Re: Access to remote network across a VPN
- From: "mcaissie" <mcaissie@xxxxxxxxxxxxxxxxxxx>
- Date: Wed, 21 Jun 2006 21:20:10 GMT
%PIX-3-305006: portmap translation creation failed for icmp src
inside-HBG:10.3.0.5 dst inside-HBG:10.2.0.5 (type 8, code 0)

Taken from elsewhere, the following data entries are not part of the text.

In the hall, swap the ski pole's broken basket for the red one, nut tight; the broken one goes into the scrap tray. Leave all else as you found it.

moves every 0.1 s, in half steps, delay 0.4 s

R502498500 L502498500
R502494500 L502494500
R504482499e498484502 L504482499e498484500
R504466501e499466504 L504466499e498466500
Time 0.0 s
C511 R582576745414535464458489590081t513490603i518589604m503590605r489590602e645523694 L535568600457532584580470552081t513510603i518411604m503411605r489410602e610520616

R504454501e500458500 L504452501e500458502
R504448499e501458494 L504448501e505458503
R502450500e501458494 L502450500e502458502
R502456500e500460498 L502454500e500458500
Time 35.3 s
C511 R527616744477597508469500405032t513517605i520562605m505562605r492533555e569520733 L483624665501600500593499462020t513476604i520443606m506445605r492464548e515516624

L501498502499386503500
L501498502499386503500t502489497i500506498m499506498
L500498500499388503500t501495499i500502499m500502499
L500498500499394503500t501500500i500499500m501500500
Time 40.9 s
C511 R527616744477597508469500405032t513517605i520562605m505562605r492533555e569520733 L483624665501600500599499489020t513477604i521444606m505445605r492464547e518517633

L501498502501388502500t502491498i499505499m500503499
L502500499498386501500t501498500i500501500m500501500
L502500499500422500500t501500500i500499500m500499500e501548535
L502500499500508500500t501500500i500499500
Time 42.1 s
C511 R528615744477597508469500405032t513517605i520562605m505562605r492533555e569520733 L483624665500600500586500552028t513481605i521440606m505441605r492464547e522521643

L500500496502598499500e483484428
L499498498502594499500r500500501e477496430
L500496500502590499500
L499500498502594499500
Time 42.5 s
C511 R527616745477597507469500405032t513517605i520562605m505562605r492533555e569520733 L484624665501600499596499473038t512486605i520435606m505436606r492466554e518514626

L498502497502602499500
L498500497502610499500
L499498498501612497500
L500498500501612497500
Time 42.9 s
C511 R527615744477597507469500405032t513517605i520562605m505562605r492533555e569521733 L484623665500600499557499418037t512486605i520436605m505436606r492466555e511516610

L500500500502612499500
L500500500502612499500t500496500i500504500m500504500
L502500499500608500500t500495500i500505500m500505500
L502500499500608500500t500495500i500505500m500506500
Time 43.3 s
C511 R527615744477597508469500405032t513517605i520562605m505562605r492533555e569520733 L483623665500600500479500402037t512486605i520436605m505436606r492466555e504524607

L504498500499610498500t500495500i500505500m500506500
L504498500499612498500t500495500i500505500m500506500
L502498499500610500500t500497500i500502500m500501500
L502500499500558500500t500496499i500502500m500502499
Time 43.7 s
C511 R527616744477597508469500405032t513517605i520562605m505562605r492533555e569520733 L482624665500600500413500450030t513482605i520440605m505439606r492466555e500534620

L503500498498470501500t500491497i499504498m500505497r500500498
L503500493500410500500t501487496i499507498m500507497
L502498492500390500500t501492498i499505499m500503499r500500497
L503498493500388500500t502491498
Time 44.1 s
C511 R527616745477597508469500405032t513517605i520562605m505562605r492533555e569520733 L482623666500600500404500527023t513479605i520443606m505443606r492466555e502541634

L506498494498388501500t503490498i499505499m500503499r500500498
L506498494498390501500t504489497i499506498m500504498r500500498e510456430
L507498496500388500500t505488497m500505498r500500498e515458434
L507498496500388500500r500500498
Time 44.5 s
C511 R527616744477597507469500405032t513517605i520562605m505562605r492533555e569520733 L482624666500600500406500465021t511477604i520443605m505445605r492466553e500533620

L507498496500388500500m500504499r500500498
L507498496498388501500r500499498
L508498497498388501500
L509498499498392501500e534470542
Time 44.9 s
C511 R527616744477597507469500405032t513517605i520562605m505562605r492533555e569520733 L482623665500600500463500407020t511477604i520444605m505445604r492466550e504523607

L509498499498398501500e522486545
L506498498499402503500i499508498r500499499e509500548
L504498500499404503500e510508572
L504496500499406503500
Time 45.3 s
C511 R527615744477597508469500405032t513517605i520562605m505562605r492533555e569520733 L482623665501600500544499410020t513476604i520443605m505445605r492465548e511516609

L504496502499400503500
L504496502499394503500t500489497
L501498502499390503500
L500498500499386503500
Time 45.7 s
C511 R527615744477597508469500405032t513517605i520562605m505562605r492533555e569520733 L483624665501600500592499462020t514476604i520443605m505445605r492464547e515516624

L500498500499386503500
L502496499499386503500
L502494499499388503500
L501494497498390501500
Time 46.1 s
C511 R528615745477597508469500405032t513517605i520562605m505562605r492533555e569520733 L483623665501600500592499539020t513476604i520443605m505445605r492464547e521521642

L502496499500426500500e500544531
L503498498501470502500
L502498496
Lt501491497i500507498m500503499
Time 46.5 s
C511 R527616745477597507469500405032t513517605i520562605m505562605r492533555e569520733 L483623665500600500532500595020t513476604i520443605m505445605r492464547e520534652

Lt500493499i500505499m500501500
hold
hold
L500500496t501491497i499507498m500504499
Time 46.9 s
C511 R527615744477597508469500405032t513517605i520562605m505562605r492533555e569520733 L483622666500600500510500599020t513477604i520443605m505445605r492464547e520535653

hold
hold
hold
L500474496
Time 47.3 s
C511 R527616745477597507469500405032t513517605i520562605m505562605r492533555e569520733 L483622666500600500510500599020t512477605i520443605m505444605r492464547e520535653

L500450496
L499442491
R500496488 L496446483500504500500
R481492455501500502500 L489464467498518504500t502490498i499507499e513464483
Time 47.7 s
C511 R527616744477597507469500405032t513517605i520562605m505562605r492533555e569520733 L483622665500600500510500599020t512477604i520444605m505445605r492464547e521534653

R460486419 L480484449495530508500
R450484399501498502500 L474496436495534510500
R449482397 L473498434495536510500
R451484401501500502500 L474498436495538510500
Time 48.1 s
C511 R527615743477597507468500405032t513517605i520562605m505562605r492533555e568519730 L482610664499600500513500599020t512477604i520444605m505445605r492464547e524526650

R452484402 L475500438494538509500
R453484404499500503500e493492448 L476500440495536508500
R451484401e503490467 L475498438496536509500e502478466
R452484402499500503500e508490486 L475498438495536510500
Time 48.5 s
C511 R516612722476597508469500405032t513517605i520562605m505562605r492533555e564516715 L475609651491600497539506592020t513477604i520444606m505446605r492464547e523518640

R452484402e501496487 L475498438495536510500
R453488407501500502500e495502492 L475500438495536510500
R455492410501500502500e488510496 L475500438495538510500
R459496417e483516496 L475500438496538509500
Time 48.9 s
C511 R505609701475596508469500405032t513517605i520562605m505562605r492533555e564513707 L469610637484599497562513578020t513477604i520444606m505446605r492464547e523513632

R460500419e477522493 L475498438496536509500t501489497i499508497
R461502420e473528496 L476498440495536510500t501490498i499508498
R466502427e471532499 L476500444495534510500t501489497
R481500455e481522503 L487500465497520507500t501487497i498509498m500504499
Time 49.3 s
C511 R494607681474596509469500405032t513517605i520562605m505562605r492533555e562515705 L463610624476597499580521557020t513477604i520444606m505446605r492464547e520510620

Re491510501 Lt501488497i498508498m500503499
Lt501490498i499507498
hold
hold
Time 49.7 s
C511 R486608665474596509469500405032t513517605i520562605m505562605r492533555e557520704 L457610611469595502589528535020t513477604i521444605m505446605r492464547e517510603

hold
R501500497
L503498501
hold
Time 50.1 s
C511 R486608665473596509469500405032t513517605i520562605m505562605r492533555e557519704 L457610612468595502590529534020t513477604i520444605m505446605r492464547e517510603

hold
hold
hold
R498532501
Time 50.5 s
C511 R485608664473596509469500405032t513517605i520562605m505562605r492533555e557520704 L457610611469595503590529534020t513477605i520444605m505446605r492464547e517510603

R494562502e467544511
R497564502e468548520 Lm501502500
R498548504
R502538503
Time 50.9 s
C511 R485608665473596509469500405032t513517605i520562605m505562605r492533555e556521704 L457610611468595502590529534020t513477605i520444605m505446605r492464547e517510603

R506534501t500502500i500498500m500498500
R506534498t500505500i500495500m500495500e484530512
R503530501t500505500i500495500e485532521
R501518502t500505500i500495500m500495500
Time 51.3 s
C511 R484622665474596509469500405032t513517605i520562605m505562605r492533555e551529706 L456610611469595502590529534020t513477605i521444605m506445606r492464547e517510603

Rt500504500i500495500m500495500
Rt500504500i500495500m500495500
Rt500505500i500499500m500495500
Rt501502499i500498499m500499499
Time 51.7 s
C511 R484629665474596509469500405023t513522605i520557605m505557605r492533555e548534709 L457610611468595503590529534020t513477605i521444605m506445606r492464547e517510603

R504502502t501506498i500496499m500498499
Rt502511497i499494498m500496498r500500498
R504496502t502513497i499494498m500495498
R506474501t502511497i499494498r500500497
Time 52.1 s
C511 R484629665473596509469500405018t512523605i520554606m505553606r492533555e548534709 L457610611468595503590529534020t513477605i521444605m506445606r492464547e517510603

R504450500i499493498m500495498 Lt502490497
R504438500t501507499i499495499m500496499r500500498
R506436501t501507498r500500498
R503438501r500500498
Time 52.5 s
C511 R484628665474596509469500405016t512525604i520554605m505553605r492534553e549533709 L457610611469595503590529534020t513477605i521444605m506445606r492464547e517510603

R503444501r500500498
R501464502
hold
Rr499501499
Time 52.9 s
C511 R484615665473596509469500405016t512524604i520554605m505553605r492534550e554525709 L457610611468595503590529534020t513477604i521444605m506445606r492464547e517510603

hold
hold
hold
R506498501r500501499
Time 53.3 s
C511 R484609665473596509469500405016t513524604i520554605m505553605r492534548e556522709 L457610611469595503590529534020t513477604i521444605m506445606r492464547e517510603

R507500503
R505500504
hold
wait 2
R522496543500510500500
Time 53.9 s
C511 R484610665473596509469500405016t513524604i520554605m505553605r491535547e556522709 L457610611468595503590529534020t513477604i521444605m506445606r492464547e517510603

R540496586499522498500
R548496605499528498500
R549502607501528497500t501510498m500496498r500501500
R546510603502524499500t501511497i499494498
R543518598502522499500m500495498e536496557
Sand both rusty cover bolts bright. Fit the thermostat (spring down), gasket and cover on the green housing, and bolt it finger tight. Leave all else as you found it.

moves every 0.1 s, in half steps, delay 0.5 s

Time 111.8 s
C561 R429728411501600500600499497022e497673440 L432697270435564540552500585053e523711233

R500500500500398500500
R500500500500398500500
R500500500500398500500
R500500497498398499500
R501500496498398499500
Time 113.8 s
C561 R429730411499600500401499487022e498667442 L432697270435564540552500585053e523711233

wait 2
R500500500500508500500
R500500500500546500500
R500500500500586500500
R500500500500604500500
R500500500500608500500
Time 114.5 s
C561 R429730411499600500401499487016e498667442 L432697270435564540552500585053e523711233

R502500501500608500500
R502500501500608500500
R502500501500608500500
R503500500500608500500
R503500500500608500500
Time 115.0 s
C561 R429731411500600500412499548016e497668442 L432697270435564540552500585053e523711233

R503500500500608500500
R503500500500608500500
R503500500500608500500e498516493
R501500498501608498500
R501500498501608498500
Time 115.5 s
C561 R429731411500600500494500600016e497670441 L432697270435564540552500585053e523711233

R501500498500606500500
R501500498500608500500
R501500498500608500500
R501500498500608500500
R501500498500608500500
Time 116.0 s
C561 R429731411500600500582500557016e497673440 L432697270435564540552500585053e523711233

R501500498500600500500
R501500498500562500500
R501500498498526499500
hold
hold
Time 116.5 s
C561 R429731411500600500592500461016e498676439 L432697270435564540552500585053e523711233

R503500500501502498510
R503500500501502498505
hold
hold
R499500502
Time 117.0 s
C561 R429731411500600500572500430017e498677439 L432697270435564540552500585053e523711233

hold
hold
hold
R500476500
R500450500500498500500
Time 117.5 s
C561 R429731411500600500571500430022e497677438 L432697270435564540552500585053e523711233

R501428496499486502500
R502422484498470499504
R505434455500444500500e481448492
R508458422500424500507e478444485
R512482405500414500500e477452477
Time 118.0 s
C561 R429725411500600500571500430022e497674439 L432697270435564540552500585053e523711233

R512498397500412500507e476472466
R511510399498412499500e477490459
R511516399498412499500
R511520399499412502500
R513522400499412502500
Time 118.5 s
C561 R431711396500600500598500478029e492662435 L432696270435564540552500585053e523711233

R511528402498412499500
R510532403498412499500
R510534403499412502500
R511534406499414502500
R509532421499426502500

If the PIX tried to create a translation for 10.3 to 10.2 , it means
that you have a missing line in your nat 0 statement for the inside (
your nat_inside acl)
"Scott Townsend" <scott-i@.-N0-SPAMplease.enm.com> wrote in message
news:snimg.55151$Lm5.2450@xxxxxxxxxxxxxxxxxxxxxxxxxxxxx
I do have that in there. I think I messed something else up.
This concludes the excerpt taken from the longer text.